To find the answers, I did some Internet sleuthing and here’s what I found out:
I have both 6-foot leashes and 20-foot retractable leads for my dogs. Does it matter which one I use to walk my dogs around the neighborhood? Turns out, it does. Many towns have ordinances stating that leashes should be no longer than six feet in length. But even if no such ordinance exists where you live, the shorter leash is a good idea as it gives you better control of your dog. Not everyone is a dog person after all and they may want to walk down the sidewalk without getting sniffed — or worse, jumped on — by your dog. A shorter leash also gives you more leverage if a stray dog or outdoor cat comes your way.

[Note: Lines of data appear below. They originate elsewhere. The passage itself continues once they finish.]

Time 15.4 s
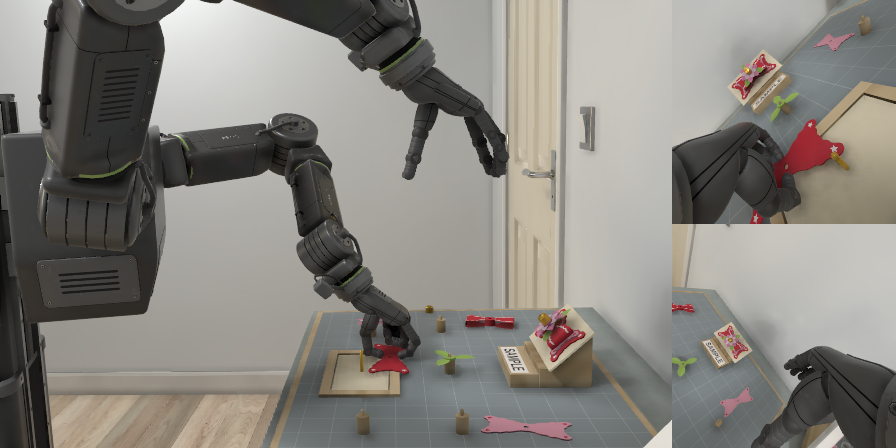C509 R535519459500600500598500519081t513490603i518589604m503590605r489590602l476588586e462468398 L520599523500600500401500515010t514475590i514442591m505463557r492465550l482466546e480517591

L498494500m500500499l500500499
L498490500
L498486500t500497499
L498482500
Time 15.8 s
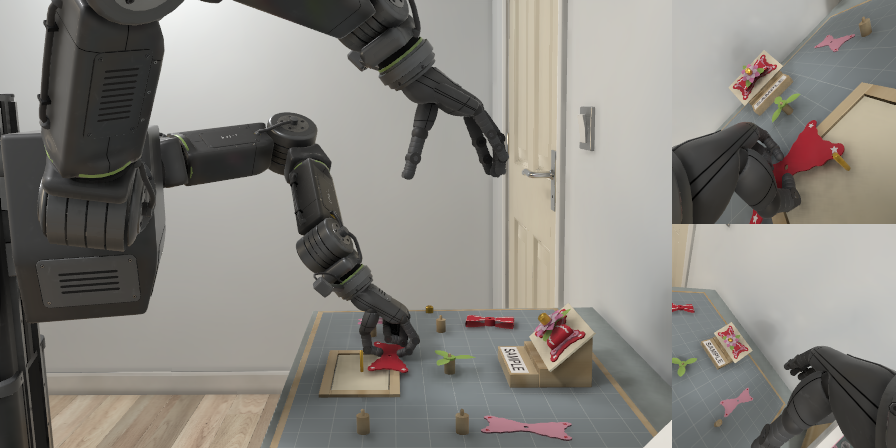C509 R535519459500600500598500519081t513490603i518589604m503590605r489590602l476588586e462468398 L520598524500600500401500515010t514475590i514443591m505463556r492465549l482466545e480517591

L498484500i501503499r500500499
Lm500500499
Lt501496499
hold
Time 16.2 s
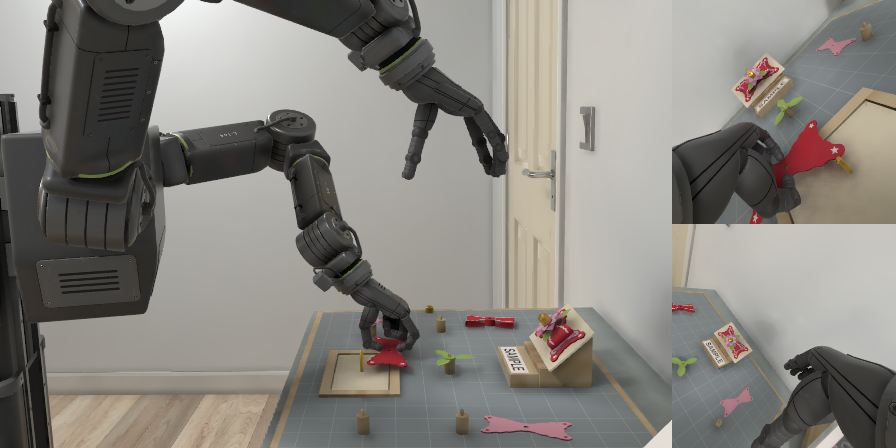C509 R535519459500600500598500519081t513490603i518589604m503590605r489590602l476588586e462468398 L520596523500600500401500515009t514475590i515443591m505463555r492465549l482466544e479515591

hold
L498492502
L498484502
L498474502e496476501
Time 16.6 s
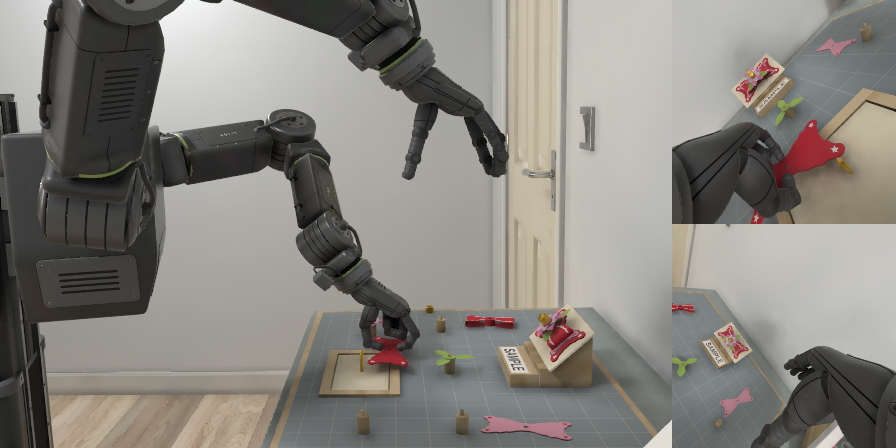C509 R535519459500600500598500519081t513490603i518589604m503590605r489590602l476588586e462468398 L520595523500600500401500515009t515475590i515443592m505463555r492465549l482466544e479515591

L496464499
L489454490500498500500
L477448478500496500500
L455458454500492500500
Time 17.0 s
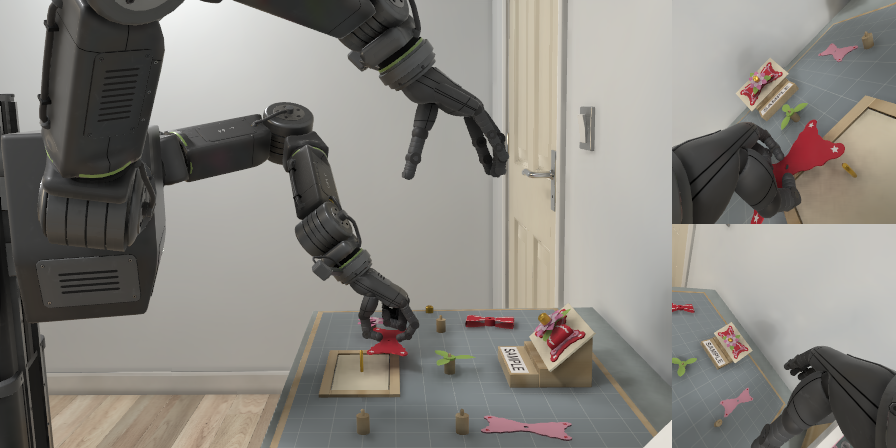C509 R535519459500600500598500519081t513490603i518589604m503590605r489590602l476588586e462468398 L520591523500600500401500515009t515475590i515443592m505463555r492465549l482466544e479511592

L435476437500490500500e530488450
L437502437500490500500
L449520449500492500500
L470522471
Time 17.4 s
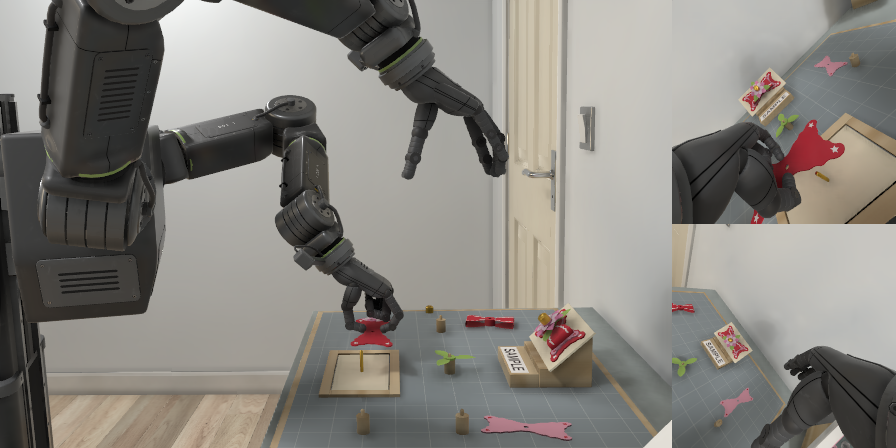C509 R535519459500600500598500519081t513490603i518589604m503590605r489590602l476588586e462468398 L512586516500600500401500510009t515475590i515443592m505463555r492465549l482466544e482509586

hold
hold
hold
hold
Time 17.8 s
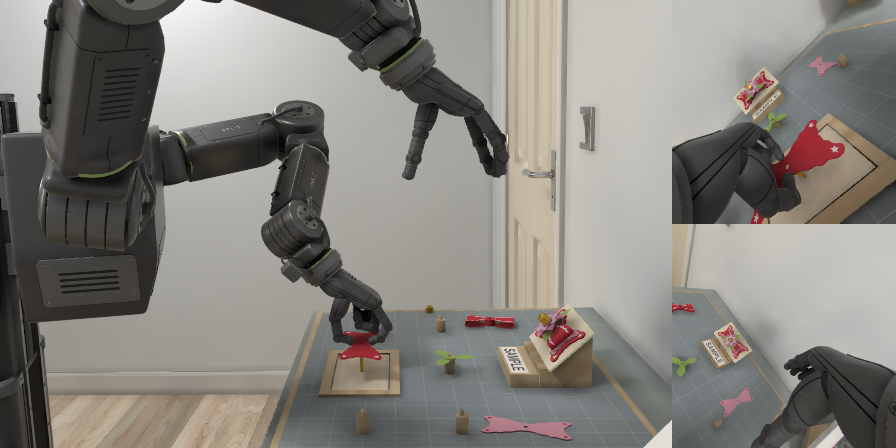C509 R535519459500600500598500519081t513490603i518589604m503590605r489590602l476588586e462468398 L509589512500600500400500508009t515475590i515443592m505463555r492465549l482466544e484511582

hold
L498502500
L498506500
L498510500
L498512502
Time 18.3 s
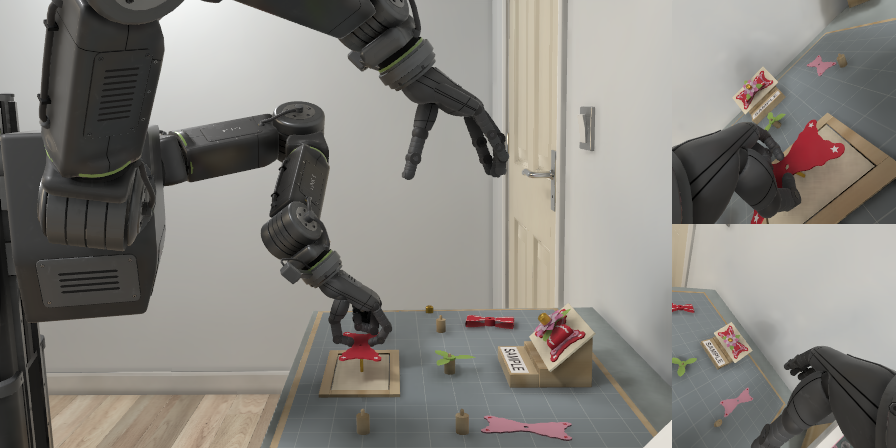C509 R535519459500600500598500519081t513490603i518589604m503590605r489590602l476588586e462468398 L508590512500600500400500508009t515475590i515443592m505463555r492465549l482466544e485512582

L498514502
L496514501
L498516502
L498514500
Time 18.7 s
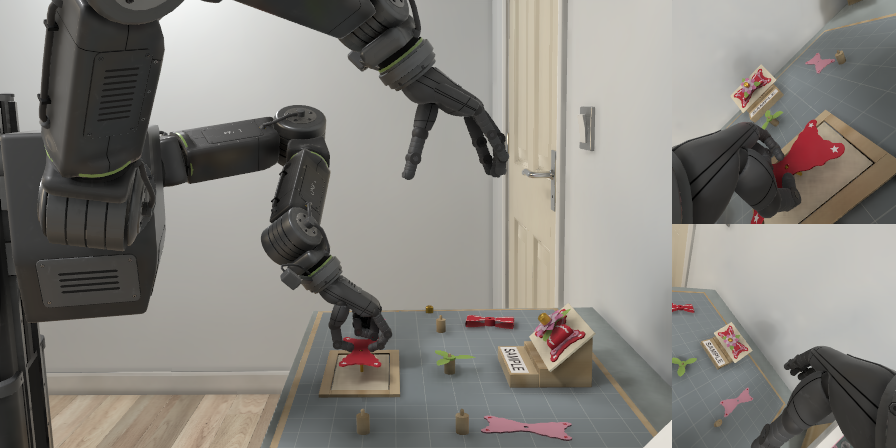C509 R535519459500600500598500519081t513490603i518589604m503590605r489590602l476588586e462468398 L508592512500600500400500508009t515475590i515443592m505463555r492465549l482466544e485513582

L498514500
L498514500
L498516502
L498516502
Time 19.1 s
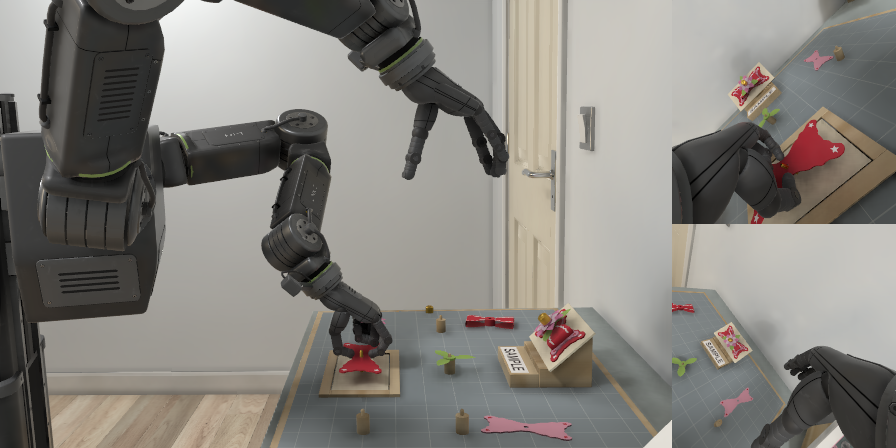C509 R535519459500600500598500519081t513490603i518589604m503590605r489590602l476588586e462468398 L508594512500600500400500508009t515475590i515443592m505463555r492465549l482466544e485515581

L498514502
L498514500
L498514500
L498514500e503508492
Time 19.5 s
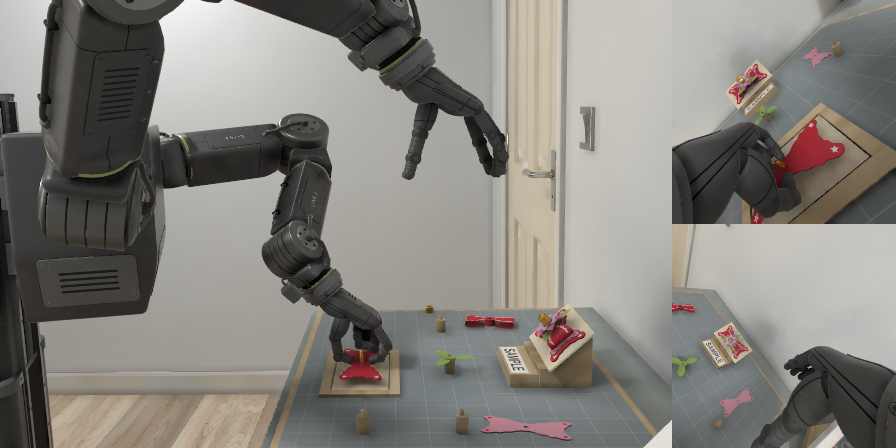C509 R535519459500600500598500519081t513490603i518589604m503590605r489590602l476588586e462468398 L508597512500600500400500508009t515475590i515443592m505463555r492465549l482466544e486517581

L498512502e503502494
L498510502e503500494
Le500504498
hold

Keep sniffs short and sweet
Is it OK to let your dog sniff another dog while they are leashed? The answer to this one is — it depends. And when in doubt, don’t. The meet-and-greet sniff may feel like an invasion of personal space to some dogs, and that can feel particularly threatening when they’re on a leash. But if you know that your dog doesn’t have these issues, and you’re approached by another dog owner who thinks their dog would enjoy a greeting, by all means let them sniff. Just make sure it’s short and sweet on both ends. And for heaven’s sakes, don’t allow your dog to mount or get mounted during these interactions!
The scoop on poop
It goes without saying that you need to clean up your dog’s poop. If for some reason you are caught without a doggie bag, you need to go back to the crime scene and pick it up later. But the bigger question I had was where should I let my dogs do their business? It seemed to me that as long as I was picking it up, it was OK to let them go wherever. And in many neighborhoods, that is the unspoken rule. But it’s not always the case. Think about it, if you spend a lot of time on your landscaping would you want someone else’s mutt defiling it with their excrement? If you’re not sure what the rules are in your neighborhood, stay on the safe side and train your dogs to use the strip of grass between the sidewalk and the road as their landing zone.